明知已經不能往前面前進,但翟哥還是仗著穿的是防護高統鞋,他還是小心翼翼往屋內挪步。
吐瀉太多,有一灘吐物吐在了一塊木板,翟哥一步跨去正踩中木板上的吐瀉物,他打滑一個趔趄要倒地。
關鍵時我一個箭步衝過去要攔住翟哥,翟哥後倒中雙手反抓住我的頭,把我頭上的塑料袋抓脫,我差點一屁股坐地。翟哥卻像抓住海中的一根稻草緊緊抓住我那大團頭髮,終於沒有跌地。
“我,腰閃了。”翟哥沉吟著說,把手收回去壓腰,表情痛苦。
“扶我的肩喘一下氣吧。”我說。
翟哥緊扶著我的肩,大喘幾口氣說:“好些了,我真是急性子,欲速則不達。好險有你在後,好險抓住了你的頭髮,不然腰骨要斷。”
“走慢點,小心的好!”我說。
我們又往前走幾步。室內光線昏暗。睡床旁,我看見患者的兩個眼睛凹陷如杯,嘴唇極度的乾裂如同沙漠般需要甘露緊急滋潤。這個五十多歲的女人不斷向我們伸出無力的手。我估計她很想喝水,她的眼睛已經轉不動,那是病入膏肓,已經走入生命絕境。

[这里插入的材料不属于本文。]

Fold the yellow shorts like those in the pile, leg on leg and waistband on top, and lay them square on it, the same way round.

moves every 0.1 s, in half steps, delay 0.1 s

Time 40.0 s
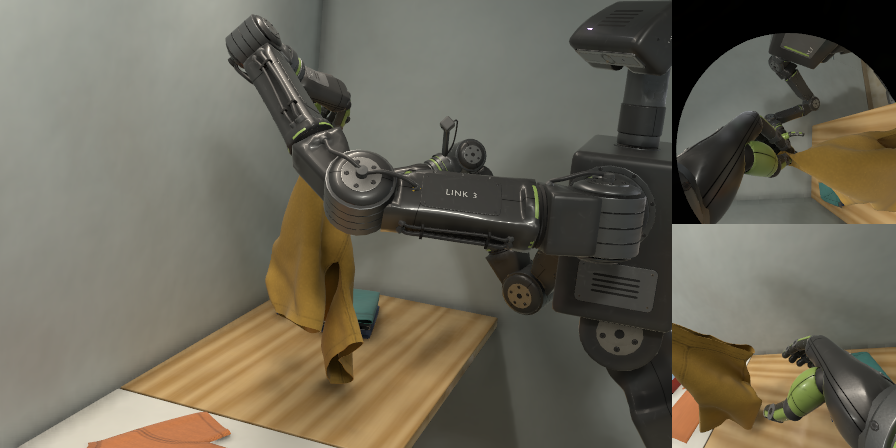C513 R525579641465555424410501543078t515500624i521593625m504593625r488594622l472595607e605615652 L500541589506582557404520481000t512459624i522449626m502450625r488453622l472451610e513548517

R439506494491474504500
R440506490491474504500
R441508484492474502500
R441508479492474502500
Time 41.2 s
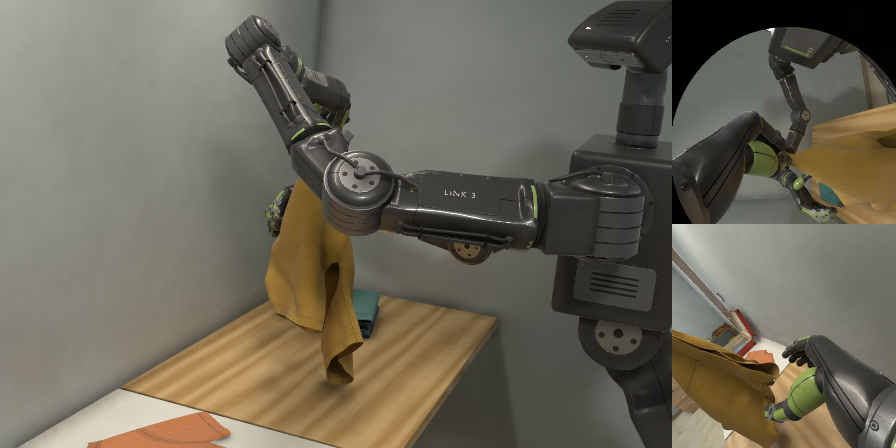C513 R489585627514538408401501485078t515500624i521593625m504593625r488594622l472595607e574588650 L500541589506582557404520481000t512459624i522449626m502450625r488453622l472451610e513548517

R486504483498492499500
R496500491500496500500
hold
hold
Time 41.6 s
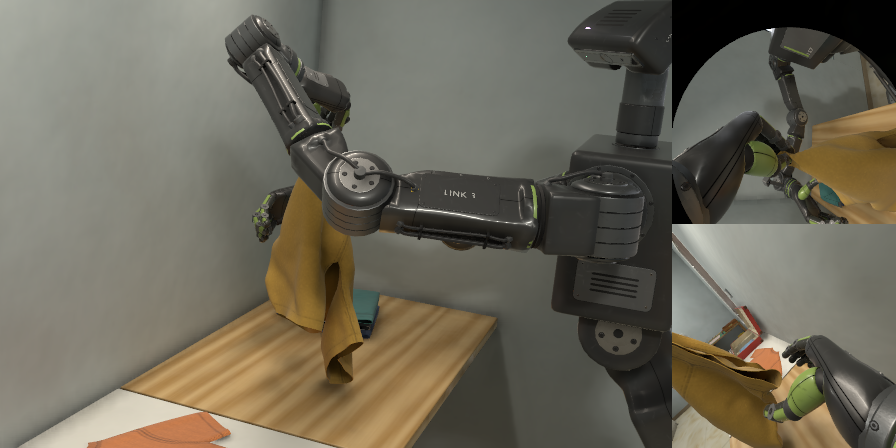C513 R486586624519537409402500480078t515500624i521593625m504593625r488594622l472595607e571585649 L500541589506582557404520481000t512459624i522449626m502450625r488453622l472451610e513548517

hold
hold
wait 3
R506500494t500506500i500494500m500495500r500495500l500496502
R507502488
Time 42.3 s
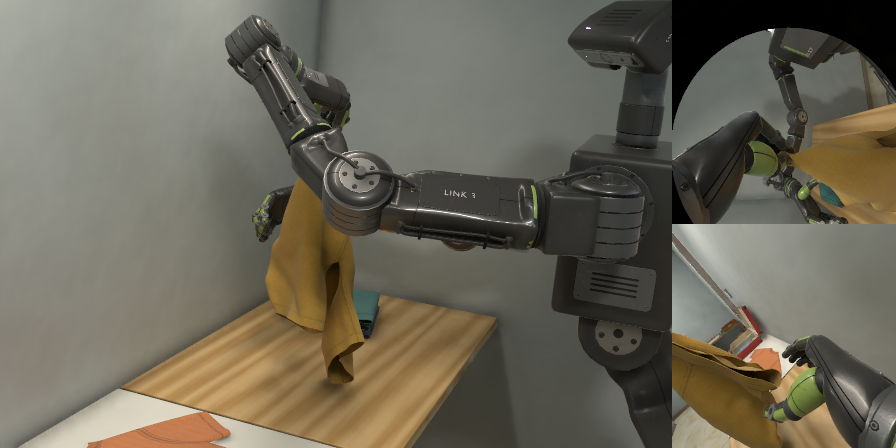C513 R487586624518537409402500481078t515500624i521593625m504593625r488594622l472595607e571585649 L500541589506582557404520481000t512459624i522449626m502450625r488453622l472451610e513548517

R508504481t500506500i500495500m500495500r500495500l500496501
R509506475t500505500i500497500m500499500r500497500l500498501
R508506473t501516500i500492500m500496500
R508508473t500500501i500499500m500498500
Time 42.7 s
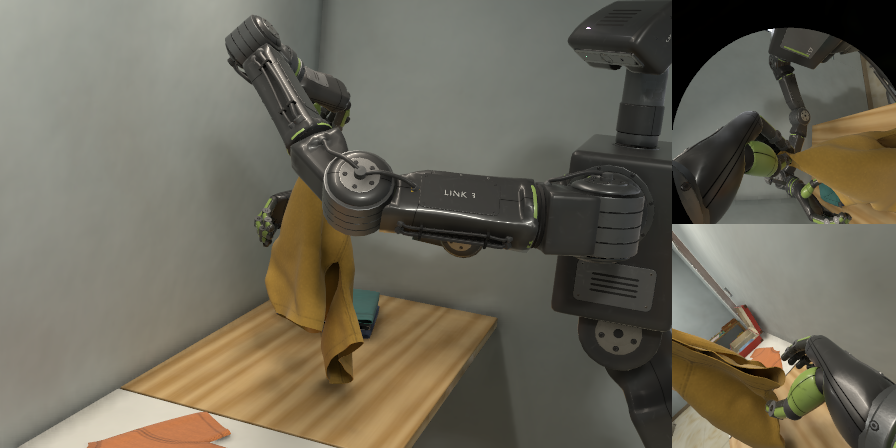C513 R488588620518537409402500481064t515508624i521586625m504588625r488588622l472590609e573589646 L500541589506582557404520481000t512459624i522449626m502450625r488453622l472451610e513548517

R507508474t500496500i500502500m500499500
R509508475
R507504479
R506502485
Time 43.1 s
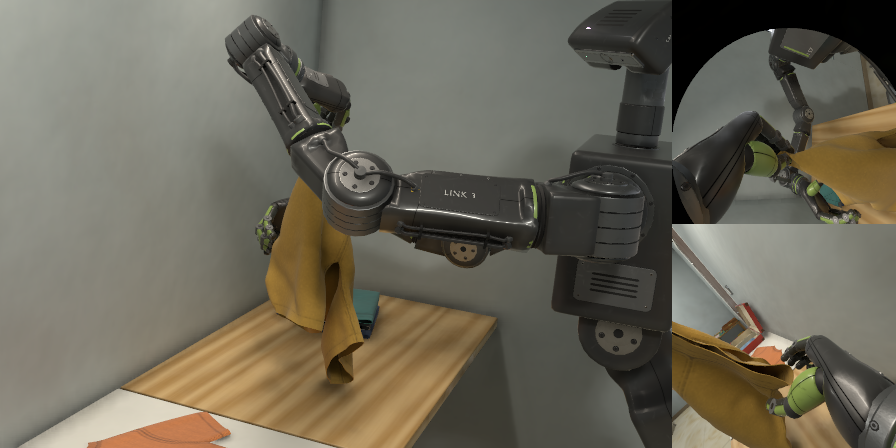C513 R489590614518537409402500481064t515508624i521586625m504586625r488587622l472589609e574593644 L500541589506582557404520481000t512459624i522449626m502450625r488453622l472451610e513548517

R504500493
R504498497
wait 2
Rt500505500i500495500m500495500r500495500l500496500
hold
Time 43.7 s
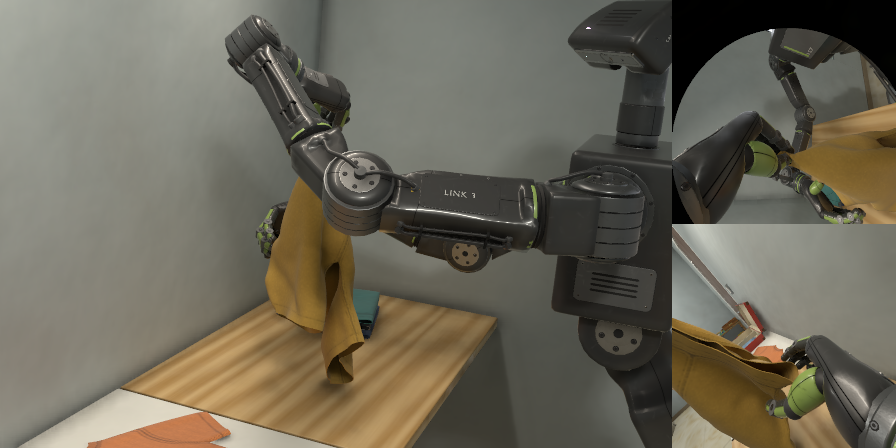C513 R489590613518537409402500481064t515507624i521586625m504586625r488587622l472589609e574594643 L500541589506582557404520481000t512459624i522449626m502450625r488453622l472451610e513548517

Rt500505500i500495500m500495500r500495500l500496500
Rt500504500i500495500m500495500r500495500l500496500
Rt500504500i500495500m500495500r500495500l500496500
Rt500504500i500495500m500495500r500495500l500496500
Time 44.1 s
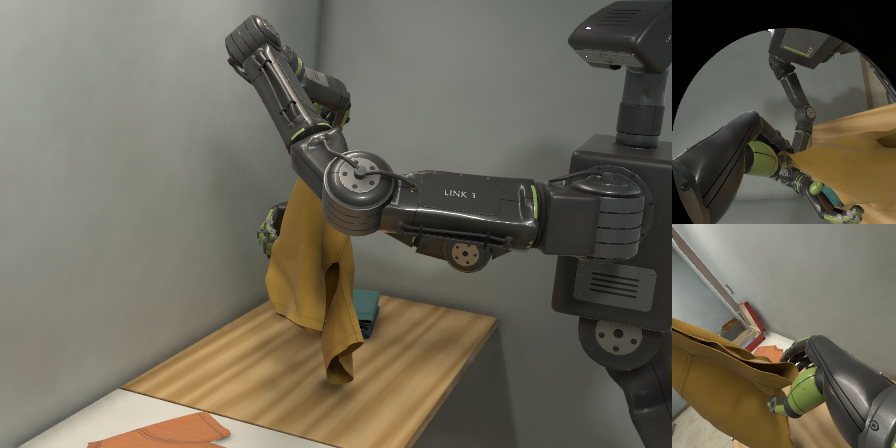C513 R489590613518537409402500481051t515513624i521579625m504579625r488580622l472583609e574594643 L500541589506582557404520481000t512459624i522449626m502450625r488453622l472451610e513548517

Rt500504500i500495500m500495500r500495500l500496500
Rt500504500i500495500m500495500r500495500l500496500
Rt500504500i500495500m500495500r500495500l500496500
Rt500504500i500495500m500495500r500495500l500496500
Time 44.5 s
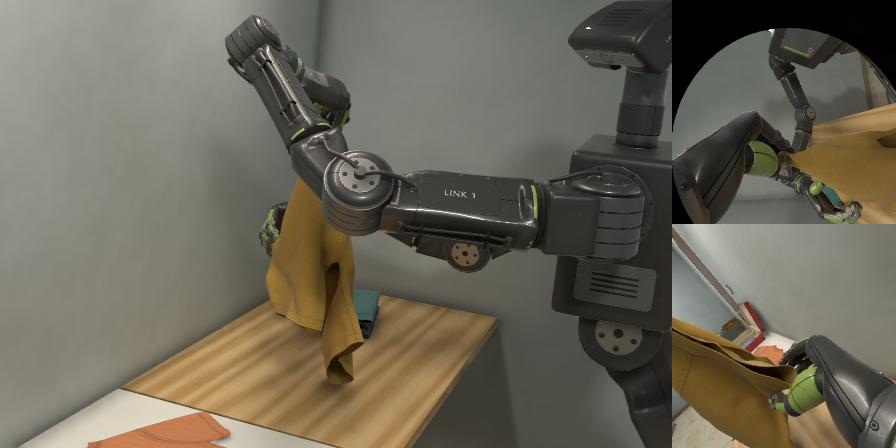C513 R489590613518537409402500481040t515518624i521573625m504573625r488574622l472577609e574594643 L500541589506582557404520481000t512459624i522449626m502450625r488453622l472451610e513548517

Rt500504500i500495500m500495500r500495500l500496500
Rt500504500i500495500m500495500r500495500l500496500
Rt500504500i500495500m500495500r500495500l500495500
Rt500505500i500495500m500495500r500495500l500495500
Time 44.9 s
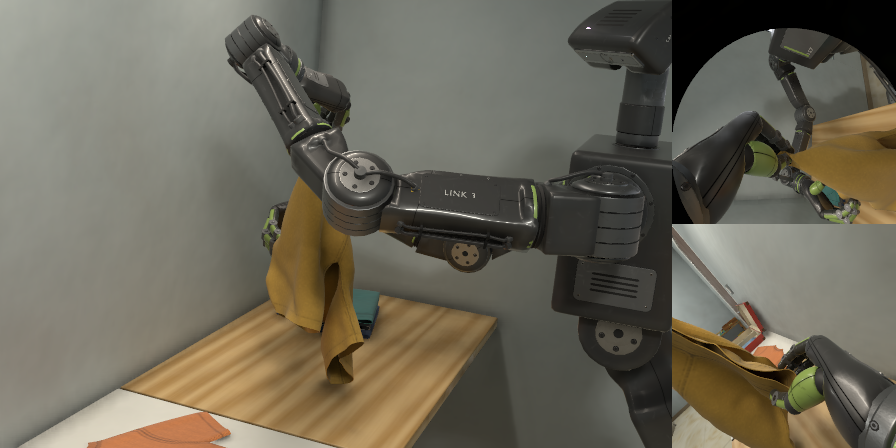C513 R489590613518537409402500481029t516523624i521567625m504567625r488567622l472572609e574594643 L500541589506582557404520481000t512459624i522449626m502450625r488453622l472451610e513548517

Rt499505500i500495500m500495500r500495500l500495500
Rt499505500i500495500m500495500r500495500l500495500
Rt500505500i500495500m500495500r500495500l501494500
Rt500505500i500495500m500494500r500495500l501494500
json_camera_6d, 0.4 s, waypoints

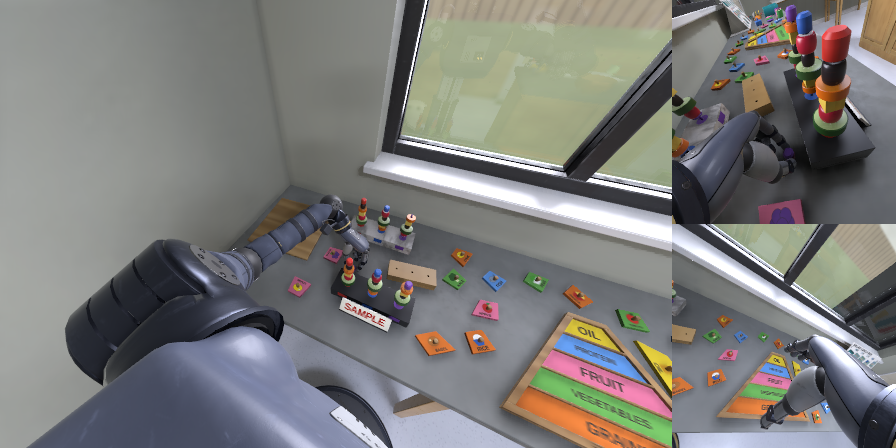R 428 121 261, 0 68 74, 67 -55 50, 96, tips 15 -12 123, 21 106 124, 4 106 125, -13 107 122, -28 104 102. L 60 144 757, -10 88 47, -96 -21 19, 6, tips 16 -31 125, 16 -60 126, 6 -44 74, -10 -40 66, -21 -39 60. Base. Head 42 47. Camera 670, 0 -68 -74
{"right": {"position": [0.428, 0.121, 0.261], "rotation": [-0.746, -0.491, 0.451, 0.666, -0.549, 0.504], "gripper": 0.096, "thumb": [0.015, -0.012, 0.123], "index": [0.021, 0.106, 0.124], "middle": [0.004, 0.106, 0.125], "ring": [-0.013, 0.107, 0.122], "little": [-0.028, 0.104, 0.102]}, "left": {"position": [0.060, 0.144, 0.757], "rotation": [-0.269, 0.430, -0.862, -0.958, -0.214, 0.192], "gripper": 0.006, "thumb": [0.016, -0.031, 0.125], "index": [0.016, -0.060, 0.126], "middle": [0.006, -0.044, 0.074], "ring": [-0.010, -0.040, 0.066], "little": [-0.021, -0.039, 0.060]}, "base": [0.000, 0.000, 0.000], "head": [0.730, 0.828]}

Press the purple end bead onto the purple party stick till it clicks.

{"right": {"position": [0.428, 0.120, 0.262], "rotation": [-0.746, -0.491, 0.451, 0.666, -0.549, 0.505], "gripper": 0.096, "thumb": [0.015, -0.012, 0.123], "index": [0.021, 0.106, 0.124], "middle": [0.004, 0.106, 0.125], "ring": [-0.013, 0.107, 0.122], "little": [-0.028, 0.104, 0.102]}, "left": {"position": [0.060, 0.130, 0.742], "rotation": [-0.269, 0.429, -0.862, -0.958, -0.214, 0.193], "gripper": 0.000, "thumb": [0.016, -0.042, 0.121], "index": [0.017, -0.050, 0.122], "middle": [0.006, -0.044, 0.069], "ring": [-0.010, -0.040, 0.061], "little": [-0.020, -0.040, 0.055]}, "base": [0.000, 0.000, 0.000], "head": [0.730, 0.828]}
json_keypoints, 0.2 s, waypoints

“重點救這個!”翟哥交待了我幾句,然後他掏出聽診器進一步檢查病人,給病人測體溫,測血壓,摸脈博,我則像飛一樣的跑回小學教室急速解開裝滿液體的紙箱,拿著輸液管輸液架,腕帶和碘酒酒精,再冒雨扛起七八瓶的液體跑回病家給婦人和躺在地上奄奄一息的男人緊急扎針輸液。
我手氣還是不錯的,儘管這兩個病人嚴重脫水,室內昏暗,光線不足,病人皮膚很乾枯,血管因脫水而縮小,但我還能做到一針見血,輸液成功。
“黃醫生說的對,你技術不錯呀。這樣我就放心了,很放心。”翟哥說。
“嘻,是黃臉醫生嗎,不是黃醫生吧!”我說。
“嗯,他臉黃,但也姓黃。”翟哥說。
“那麼瘦,那麼臉黃!”。
“哎他有苦衷,睡眠不好,以爛為爛嗜酒,離慢性酒精中毒不遠了。他還不吃飯,酒就是他的食糧和精神支柱。”翟哥說。
“我說嘛昨天他一整天都是酒氣,讓人受不了。”
“他是有苦沒辦法排解啊,只能用酒來解千愁了。”翟哥說。
“你姓翟,他姓黃,我記住你們兩位了。”
看著液體正歡暢密集的滴入病人的血管裡,病人乾枯的臉手皮膚在舒展開,我們大喘了一口氣。這兩個病人的生命應該就此獲救。如果我們不登門入戶,等到明天霍亂醫院建好了才開始治療,怕都水過八丘田了。
翟哥說:“看來離天黑已不久,你守這兩個,我再往前多走幾家,先看有無急重病人要搶救。”
“好,翟哥放心!”我回答。
“但願我們運氣好,不致碰上最重的病人,特別是碰上那種已經幾乎沒有了呼吸心跳或血壓快要降到零了的病人。希望是一個都不要碰上。我想我們的運氣肯定好。當然如果真碰上了肯定會竭盡全力。”翟哥說著揹著藥箱,打著雨傘出門頭也不回望。
再次眼睛掃描這家人地板高牆櫃子床上甚至屋柱上的大片大片吐瀉物,這一次傳染病霍亂真的可以稱得上是天瘟魔病了。
我才開始衛校畢業做工就趕上了這樣的一場天瘟,也是很奇的了,是一次人生大曆練大考試,我應當要考好。